AFTER HER BABY GIRL WAS BORN DEAD, LIZZIE LIVED in a world of gray colors, silent people, rain and mist. She let the household staff do as they pleased, realizing vaguely after a while that Mack had taken charge of them. She no longer patrolled the plantation every day: she left the tobacco fields to Lennox. Sometimes she visited Mrs. Thumson or Suzy Delahaye, for they were willing to talk about the baby as long as she liked; but she did not go to parties or balls. Every Sunday she attended church in Fredericksburg, and after the service she spent an hour or two in the graveyard, standing and looking at the tiny tombstone, thinking about what might have been.
She was quite sure it was all her fault. She had continued to ride horses until she was four or five months pregnant; she had not rested as much as people said she should; and she had ridden ten miles in the buggy, urging Mack to go faster and faster, on the night the baby was stillborn.
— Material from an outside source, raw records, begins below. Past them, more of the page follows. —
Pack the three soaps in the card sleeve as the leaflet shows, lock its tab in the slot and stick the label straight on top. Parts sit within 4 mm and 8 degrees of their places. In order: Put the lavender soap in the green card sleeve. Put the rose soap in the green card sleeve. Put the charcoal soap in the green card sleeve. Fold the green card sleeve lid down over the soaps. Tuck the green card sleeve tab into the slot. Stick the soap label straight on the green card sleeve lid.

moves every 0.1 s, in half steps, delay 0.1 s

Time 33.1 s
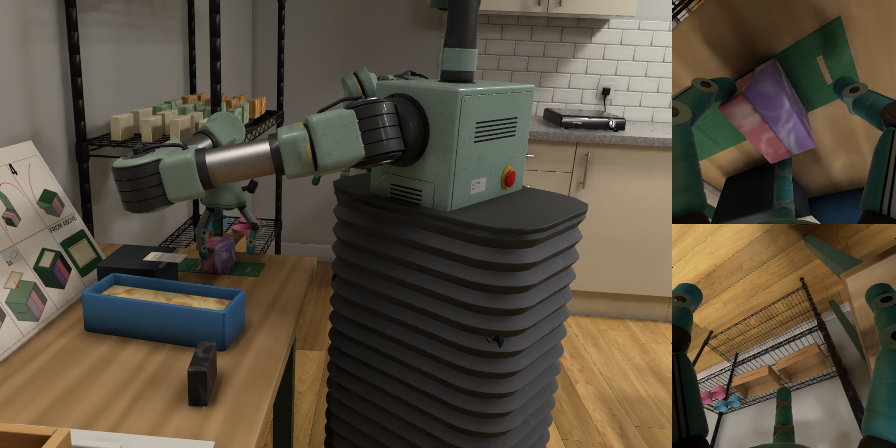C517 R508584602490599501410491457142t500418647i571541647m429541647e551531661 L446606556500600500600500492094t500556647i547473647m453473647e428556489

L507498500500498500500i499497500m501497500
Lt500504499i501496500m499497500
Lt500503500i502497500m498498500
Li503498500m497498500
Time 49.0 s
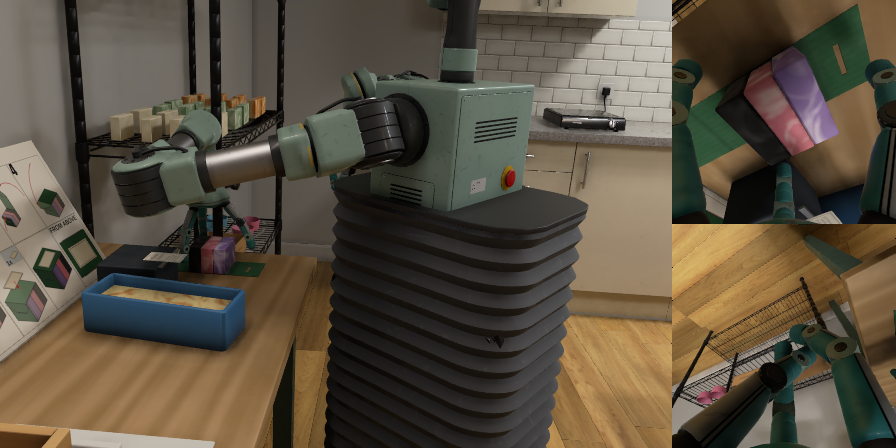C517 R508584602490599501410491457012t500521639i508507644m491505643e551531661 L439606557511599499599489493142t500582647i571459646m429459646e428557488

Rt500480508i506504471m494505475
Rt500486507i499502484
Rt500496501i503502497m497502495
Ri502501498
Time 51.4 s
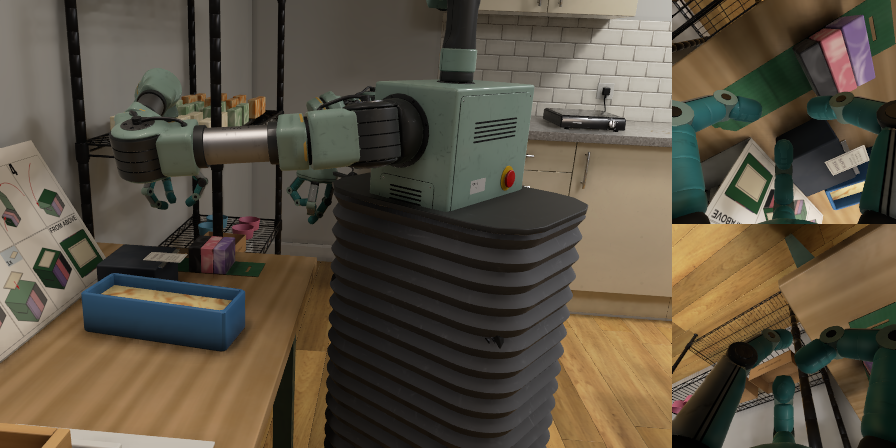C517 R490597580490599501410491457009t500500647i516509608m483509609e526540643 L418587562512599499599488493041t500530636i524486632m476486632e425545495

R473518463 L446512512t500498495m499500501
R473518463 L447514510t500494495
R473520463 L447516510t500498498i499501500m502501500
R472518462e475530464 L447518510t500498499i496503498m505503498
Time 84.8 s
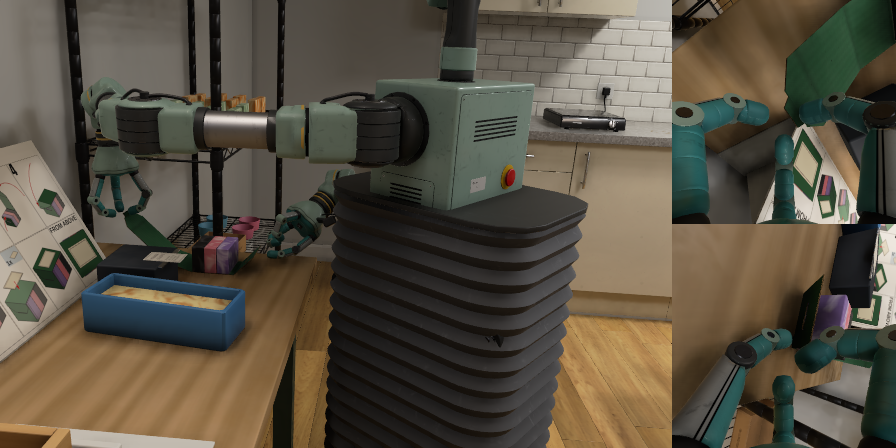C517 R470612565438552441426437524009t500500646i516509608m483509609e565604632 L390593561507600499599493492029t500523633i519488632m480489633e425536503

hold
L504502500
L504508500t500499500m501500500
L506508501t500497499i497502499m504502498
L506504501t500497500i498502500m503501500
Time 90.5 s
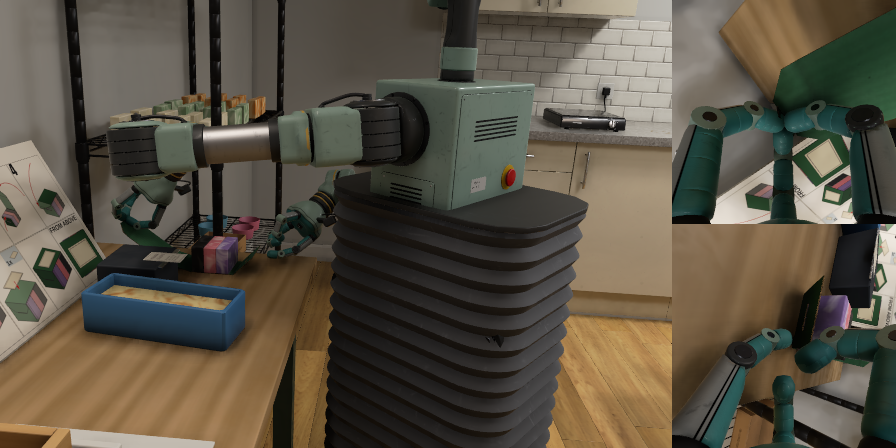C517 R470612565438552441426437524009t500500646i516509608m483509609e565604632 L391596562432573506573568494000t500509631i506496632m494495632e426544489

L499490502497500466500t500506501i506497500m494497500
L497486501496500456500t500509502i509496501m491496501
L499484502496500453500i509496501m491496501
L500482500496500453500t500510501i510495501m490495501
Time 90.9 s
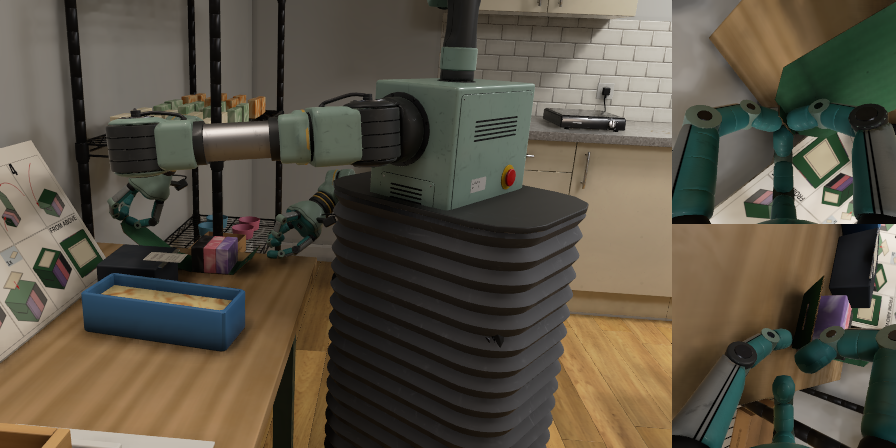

She was angry with Jay for being away from home that night; with Dr. Finch for refusing to come out for a slave girl; and with Mack for doing her bidding and driving fast. But most of all she was angry with herself. She loathed and despised herself for being an inadequate mother-to-be, for her impulsiveness and impatience and inability to listen to advice. If I were not like this, she thought, if I were a normal person, sensible and reasonable and cautious, I would have a little baby girl now.
She could not talk to Jay about it. At first he had been angry. He had railed at Lizzie, vowed to shoot Dr. Finch and threatened to have Mack flogged; but his rage had evaporated when he learned the baby had been a girl, and now he acted as if Lizzie had never been pregnant.
For a while she talked to Mack. The birth had brought them very close. He had wrapped her in his cloak and held her knees and tenderly handled the poor baby. At first he was a great comfort to her, but after a few weeks she sensed him becoming impatient. It was not his baby, she thought, and he could not truly share her grief. Nobody could. So she withdrew into herself.
One day three months after the birth she went to the nursery wing, still gleaming with fresh paint, and sat alone. She imagined a little girl there in a cradle, gurgling happily or crying to be fed, dressed in pretty white frocks and tiny knitted boots, suckling at her nipple or being bathed in a bowl. The vision was so intense that tears filled her eyes and rolled down her face, although she made no sound.
Mack came in while she was like that. Some debris had fallen down the chimney during a storm and he knelt at the fireplace and began to clear it up. He did not comment on her tears.
“I’m so unhappy,” she said.
He did not pause in his work. “This will not do you any good,” he replied in a hard voice.
“I expected more sympathy from you,” she said miserably.
“You can’t spend your life sitting in the nursery crying. Everyone dies sooner or later. The rest have to live on.”
“I don’t really want to. What have I got to live for?”
“Don’t be so damned pathetic, Lizzie—it’s not your nature.”
She was shocked. No one had spoken unkindly to her since the stillbirth. What right did Mack have to make her even more unhappy? “You ought not to talk to me like that,” she said.
He surprised her by rounding on her. Dropping his brush, he grabbed her by both her arms and pulled her up out of her chair. “Don’t tell me about my rights,” he said.
He was so angry she was afraid he would do violence to her. “Leave me alone!”
“Too many people are leaving you alone,” he said, but he put her down.
“What am I supposed to do?” she said.
“Anything you like. Get a ship back home and go and live with your mother in Aberdeen. Have a love affair with Colonel Thumson. Run away to the frontier with some ne’er-do-well.” He paused and looked hard at her. “Or—make up your mind to be a wife to Jay, and have another baby.”
That surprised her. “I thought …”
“What did you think?”
“Nothing.” She had known for some time that he was at least half in love with her. After the failed party for the field hands he had touched her tenderly and stroked her in a way that could only be loving. He had kissed the hot tears on her face. There was more than mere pity in his embrace.
And there was more in her response than the need for sympathy. She had clung to his hard body and savored the touch of his lips on her skin, and that was not just because she felt sorry for herself.
But all those feelings had faded since the baby. Her heart was empty. She had no passions, just regrets.
She felt ashamed and embarrassed to have had such desires. The lascivious wife who tried to seduce the bonny young footman was a stock character in comic novels.